[150] Toen de oorlogsvloot naar Samos was gevaren, zijn de Babyloniërs in opstand gekomen, iets waarop zij zich zeer goed hadden voorbereid. Al die tijd dat de Magiër aan de macht was en de zeven tegen hem waren opgestaan en in de chaos die erop volgde, troffen zij maatregelen voor de belegering. Op de een of andere wijze deden ze dat zonder op te vallen.
Vrouwen gewurgd
Maar toen hun opstand aan het licht kwam, handelden zij als volgt. Met uitzondering van hun moeders nam iedereen één vrouw van zijn keuze uit het huishouden apart. Alle overige vrouwen werden door hen samengebracht en gewurgd. Eenieder koos één vrouw uit om eten te bereiden,[1] de anderen wurgden zij, opdat zij niet hun eten zouden opmaken.
Een stad zonder zorgen
[151] Toen Dareios hierover melding had gekregen, bracht hij heel zijn legermacht op de been en trok tegen ze op. Hij rukte op naar Babylon en belegerde een stad waarvan de inwoners zich geen enkele zorgen maakten over de belegering. De Babyloniërs klommen op de borstweringen van de stadsmuur en maakten met dansjes en kwetsende woorden Dareios en z’n leger belachelijk. Een hen zei nog dit: “Perzen, waarom blijven jullie daar zitten en trekken jullie je niet terug? Jullie zullen ons pas dán innemen, wanneer muildieren jongen krijgen.”[2]

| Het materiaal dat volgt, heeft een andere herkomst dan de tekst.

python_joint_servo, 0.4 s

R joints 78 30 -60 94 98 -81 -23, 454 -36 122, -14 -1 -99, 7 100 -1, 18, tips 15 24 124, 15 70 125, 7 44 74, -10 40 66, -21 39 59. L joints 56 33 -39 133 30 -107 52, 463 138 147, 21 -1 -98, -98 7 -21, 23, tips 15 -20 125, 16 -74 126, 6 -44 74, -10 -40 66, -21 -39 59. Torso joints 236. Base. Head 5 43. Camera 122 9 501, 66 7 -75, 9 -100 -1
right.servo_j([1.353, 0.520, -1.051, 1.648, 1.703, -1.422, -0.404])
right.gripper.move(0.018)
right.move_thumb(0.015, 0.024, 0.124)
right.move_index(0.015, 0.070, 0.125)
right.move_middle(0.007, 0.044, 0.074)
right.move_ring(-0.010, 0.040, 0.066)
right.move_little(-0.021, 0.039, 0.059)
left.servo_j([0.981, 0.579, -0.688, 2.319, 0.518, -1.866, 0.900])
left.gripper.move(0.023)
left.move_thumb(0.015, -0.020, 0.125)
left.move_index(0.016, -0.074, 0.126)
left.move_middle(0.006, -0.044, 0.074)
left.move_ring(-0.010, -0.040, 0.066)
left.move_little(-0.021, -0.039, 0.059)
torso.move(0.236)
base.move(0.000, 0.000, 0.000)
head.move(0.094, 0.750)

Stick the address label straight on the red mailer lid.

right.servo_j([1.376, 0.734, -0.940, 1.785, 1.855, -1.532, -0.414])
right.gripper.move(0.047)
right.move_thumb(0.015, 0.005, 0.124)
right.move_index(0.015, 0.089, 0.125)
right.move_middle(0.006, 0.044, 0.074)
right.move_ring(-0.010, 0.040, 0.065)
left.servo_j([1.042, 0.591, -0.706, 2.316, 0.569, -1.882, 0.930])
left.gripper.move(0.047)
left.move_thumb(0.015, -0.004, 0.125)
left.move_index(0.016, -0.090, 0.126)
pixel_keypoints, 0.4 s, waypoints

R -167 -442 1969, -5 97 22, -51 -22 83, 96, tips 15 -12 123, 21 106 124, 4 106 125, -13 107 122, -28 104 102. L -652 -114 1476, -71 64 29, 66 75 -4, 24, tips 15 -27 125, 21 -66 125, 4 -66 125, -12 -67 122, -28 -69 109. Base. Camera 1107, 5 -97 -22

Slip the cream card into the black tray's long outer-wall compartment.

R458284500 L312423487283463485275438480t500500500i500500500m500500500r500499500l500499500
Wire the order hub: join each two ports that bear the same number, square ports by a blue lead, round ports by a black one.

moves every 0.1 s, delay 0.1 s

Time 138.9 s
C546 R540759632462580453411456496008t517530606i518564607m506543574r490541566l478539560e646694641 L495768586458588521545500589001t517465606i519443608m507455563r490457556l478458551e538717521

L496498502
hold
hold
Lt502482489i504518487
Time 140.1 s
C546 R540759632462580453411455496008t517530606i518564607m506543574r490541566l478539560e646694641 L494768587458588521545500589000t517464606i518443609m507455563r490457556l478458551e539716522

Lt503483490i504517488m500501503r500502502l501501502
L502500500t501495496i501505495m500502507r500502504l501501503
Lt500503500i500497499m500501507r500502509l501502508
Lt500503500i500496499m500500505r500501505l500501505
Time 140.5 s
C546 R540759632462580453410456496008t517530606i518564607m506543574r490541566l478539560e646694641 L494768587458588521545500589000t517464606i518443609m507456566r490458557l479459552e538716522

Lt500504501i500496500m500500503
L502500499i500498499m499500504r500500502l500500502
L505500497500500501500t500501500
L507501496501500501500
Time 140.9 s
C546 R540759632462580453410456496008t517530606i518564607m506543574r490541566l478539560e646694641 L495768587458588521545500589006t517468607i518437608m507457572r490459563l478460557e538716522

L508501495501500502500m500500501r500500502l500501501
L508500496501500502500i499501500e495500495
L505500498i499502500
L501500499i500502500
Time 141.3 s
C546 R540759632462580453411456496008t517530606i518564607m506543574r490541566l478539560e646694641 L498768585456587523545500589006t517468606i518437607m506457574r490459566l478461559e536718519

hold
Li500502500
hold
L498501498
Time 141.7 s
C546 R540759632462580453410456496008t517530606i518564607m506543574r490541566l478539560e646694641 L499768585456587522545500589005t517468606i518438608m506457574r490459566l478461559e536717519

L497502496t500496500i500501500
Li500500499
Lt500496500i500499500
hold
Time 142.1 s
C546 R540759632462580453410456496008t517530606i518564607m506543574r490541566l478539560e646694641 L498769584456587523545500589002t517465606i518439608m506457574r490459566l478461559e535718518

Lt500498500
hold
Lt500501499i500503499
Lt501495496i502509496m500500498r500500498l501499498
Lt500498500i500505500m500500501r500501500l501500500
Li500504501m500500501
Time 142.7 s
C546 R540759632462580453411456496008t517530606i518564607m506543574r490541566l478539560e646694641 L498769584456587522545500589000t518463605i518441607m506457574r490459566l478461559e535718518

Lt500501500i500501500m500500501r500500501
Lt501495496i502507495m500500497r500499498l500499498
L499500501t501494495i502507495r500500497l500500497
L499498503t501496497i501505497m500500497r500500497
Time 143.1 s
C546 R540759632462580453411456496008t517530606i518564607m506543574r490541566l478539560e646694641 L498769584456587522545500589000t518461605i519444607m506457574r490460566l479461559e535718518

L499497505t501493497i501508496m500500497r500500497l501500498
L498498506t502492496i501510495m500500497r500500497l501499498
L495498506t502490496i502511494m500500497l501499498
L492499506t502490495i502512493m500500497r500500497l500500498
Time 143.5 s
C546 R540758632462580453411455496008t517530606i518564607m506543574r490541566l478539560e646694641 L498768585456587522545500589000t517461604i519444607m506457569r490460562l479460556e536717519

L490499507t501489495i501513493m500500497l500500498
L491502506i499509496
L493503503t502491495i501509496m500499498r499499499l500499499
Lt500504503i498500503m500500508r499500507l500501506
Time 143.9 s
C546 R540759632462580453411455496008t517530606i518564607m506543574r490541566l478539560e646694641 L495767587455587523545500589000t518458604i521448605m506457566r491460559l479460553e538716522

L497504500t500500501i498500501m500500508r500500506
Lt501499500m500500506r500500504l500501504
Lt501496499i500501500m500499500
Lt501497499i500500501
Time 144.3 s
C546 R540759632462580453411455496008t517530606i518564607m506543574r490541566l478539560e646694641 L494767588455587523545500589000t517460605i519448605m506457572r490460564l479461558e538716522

Dat werd door een van de Babyloniërs gezegd, omdat hij niet verwachtte dat een muildier zou kunnen baren.
Babylon houdt stand
[152] Er waren al een jaar en zeven maanden voorbijgegaan en het geduld bij Dareios en zijn leger raakte op, omdat het de Babyloniërs niet op de knieën kon krijgen. Toch had Dareios van alles, van listen tot belegeringswerktuigen toe, tegen hen ingebracht. Hij kon ze helemaal niet onderwerpen en probeerde andere plannen uit, vooral die waarmee Kyros de stad had veroverd.[3] De Babyloniërs waren echter bijzonder waakzaam en van een inname kwam niets terecht.
Muildier baart een jong
[153] In de twintigste maand maakte Zopyros, zoon van dé Megabyxos die tot een van de zeven mannen behoorde die de Magiër van de troon hadden gestoten,[4] het volgende wonder mee. Een van muildieren die voor hem voedsel vervoerden, bracht een jong ter wereld. Toen hij hiervan bericht had gekregen en zelf uit ongeloof naar het jong was komen kijken, verbood hij de mensen die het gezien hadden ook maar iemand te vertellen wat er was gebeurd en sloeg aan het denken.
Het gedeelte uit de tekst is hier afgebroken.